1. Kurangi stres internal yang kosong
Dengan menggunakan penuaan alami atau buatan dan perawatan getaran, stres internal dari kosong dapat sebagian dihilangkan. Metode lain adalah meningkatkan kapasitas pemotongan alat, memilih parameter geometris yang wajar dari alat, dan meningkatkan struktur pahat, sehingga dapat mengurangi pengaruh stres internal.
2. Tingkatkan metode penjepit benda kerja
Untuk bagian-bagian bushing berdinding tipis paduan aluminium, jika chuck egoeling atau spring chuck tiga-jaw digunakan untuk penjepit radial, setelah benda kerja dilonggarkan setelah pemesinan, pasti akan dideformasi. Oleh karena itu, metode penekan wajah ujung aksial dengan kekakuan yang baik harus diadopsi. Menurut posisi lubang bagian dalam bagian, mandrel yang berulir dapat dibuat sendiri, yang diliputi ke dalam lubang bagian dalam bagian, wajah ujung ditekan dengan pelat penutup, dan kemudian didukung oleh kacang.
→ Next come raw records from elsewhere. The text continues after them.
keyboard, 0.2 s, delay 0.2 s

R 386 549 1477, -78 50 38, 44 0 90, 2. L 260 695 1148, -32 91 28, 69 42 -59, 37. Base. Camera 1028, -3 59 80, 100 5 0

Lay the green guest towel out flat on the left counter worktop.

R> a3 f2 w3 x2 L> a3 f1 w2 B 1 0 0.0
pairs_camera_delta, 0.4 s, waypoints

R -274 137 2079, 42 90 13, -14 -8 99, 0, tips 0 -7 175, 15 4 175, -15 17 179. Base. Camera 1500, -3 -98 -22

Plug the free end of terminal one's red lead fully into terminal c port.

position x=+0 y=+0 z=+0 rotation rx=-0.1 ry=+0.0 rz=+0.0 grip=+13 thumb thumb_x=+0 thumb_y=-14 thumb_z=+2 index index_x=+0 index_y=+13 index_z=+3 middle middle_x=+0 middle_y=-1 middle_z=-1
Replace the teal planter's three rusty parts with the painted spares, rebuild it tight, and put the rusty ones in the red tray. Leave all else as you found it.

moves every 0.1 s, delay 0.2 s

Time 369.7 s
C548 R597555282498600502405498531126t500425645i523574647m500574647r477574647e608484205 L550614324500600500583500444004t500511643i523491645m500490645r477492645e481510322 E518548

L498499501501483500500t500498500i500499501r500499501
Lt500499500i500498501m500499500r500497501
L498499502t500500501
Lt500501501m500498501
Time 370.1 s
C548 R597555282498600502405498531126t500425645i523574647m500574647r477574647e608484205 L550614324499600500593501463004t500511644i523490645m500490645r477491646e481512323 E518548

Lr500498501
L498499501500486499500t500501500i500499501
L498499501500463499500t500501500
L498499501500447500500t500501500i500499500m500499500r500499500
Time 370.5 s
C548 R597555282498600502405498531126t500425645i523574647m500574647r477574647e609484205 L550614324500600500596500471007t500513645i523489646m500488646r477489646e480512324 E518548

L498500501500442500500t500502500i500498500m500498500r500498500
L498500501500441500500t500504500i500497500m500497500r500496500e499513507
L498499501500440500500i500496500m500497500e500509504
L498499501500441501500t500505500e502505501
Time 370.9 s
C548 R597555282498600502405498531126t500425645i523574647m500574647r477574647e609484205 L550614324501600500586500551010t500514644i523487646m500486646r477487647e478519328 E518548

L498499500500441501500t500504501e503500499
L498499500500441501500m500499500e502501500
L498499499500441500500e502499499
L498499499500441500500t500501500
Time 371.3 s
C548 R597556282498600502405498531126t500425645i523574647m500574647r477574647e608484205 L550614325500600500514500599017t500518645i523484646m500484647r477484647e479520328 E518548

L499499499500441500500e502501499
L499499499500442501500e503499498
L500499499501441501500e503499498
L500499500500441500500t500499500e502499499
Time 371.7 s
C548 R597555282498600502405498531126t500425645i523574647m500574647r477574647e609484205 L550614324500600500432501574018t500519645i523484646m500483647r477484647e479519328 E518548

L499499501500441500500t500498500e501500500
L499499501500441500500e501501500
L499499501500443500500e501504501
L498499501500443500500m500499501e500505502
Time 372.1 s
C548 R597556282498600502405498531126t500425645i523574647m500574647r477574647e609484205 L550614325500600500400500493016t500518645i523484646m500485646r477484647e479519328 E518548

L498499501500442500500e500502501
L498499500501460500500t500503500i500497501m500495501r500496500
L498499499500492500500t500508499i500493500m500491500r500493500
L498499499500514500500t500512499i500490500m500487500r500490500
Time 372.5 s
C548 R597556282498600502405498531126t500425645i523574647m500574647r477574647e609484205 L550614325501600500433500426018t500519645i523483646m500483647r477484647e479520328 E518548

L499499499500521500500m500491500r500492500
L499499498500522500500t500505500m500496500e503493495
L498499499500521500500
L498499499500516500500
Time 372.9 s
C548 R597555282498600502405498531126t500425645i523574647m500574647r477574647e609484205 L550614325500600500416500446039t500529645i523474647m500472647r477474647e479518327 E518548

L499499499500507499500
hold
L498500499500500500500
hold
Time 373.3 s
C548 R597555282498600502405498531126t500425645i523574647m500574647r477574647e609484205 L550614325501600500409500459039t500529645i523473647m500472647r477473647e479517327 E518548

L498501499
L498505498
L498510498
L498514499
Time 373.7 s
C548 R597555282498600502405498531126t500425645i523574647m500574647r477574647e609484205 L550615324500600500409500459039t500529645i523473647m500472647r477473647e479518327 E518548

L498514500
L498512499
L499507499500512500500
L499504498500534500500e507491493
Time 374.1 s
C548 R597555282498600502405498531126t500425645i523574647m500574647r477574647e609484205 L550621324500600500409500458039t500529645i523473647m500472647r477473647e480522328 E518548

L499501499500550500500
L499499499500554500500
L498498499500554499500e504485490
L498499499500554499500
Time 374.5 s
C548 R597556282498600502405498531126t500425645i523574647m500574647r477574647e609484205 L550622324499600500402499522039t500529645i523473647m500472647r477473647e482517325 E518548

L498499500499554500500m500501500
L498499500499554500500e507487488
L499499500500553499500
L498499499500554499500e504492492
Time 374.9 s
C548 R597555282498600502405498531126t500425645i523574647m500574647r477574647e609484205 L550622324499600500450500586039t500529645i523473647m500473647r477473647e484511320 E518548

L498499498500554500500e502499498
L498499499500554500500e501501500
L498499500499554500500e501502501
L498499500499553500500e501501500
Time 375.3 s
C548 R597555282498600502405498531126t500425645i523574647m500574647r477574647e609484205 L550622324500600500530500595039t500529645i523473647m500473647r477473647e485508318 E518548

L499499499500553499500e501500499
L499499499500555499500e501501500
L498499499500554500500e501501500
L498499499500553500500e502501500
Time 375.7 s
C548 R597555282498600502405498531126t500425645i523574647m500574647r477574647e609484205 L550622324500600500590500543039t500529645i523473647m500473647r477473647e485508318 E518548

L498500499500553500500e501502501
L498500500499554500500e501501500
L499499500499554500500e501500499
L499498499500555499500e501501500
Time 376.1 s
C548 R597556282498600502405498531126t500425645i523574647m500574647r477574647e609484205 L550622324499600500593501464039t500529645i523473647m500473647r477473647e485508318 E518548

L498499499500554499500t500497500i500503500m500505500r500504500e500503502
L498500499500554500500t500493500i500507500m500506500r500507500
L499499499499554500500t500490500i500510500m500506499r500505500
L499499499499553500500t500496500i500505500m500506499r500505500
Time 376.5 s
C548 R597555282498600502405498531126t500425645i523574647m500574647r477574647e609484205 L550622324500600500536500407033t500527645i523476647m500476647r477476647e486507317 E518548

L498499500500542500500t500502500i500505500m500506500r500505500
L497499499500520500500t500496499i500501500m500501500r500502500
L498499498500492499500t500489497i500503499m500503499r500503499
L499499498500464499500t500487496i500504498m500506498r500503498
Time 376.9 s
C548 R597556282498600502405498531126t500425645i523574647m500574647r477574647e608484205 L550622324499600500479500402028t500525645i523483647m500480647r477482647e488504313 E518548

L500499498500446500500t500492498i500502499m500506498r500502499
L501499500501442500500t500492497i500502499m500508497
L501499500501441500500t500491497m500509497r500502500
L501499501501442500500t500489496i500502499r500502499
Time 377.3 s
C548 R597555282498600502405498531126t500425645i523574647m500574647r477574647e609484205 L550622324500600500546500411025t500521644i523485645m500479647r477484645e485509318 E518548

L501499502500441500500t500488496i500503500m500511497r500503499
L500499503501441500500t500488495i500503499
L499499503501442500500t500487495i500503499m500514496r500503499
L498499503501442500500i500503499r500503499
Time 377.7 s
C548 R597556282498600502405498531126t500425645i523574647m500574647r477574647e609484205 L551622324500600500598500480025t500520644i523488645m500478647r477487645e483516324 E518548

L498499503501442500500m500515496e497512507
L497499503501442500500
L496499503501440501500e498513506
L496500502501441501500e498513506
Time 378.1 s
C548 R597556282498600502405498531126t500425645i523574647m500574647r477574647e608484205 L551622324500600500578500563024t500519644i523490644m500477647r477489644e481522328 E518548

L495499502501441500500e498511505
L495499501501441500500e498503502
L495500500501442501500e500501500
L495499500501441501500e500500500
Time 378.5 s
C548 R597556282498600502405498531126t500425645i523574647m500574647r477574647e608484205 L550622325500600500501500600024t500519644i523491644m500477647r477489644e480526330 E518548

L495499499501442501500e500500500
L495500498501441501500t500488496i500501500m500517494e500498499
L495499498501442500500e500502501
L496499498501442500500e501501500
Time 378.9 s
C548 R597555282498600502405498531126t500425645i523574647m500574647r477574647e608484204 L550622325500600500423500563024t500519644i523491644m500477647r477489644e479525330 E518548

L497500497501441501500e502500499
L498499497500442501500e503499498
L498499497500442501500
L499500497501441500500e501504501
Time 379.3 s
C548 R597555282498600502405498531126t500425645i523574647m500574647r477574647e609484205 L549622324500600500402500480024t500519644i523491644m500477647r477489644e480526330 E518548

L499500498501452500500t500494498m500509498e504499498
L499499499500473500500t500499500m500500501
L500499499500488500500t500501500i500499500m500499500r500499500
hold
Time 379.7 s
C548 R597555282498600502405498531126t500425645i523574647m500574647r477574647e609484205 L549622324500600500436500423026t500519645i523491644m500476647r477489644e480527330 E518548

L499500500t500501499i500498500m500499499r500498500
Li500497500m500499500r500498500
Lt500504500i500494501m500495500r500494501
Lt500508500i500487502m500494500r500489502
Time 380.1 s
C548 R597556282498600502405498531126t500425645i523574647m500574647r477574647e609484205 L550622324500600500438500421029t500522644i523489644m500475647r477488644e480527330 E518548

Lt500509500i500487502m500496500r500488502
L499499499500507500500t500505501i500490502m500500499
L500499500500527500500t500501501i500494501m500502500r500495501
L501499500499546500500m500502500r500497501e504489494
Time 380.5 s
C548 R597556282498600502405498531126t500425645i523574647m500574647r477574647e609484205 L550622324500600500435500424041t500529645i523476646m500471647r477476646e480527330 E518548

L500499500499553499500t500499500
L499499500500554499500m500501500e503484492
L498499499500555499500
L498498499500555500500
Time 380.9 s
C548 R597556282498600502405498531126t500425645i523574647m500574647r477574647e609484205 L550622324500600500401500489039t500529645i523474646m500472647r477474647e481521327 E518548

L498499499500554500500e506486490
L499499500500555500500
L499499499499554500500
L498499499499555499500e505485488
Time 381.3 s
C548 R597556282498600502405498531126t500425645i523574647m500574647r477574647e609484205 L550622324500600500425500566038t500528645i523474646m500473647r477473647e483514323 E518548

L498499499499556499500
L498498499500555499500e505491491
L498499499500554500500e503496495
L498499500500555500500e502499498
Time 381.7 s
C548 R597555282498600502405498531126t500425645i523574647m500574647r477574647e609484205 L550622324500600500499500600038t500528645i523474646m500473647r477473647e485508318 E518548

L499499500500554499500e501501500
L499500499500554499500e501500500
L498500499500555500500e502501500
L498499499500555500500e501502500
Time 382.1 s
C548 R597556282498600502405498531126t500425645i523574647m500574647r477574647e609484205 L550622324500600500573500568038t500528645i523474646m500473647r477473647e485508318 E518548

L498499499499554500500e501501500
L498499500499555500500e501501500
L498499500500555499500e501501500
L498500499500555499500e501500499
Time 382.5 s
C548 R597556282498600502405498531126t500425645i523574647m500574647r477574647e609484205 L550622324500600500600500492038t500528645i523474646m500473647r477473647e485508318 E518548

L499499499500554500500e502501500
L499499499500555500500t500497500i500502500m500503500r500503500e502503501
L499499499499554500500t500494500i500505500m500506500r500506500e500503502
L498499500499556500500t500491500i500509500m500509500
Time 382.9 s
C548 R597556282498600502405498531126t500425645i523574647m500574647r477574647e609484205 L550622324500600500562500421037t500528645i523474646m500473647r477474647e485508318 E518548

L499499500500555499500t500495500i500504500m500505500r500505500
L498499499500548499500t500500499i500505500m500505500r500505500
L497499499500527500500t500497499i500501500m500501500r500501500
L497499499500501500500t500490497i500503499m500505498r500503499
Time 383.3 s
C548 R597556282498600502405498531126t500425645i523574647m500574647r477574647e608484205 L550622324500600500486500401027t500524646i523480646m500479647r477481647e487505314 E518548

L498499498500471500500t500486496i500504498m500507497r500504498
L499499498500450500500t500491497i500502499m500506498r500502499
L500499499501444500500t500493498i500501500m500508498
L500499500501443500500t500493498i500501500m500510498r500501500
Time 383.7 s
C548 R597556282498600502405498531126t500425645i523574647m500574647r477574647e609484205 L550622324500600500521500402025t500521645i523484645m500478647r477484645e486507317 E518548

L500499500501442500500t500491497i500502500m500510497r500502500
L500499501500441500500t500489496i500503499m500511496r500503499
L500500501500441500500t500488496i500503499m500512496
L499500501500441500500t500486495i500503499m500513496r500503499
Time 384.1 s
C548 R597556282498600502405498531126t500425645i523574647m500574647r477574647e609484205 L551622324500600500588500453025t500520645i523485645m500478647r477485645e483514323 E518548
Saat pemesinan lingkaran luar, hindari deformasi penjepit, sehingga dapat memperoleh akurasi pemesinan yang baik.
Untuk aluminium paduan yang berdinding tipis dan benda kerja lempeng tipis, yang terbaik adalah memilih cangkir hisap vakum untuk mendapatkan gaya penjepit yang terdistribusi secara seragam, dan mengadopsi sejumlah kecil pemotongan untuk secara efektif mencegah benda kerja dari deformasi.
3. Atur proses pemrosesan secara wajar
Dalam proses pemotongan berkecepatan tinggi, karena kelonggaran pemesinan yang besar dan pemotongan intermiten, getaran sering dihasilkan, yang mempengaruhi akurasi pemesinan dan kekasaran permukaan. Oleh karena itu, permesinan pemotongan berkecepatan tinggi CNC biasanya dibagi menjadi beberapa tahap kasar, semi-finishing, finishing dan lainnya. Untuk bagian yang membutuhkan presisi tinggi, kadang-kadang perlu melakukan semi-finishing sekunder dan kemudian finishing. Setelah kasar, bagian -bagian dapat didinginkan secara alami, menghilangkan tekanan internal yang terjadi selama pengelolaan, sehingga mengurangi distorsi.
Selain alasan di atas, bagian -bagian yang terbuat dari paduan aluminium juga dapat dideformasi selama pemesinan. Dalam praktiknya, metode operasi juga penting. Untuk bagian dengan tunjangan pemesinan yang besar, pemesinan simetris harus digunakan untuk memastikan kondisi disipasi panas yang baik dan menghindari konsentrasi panas.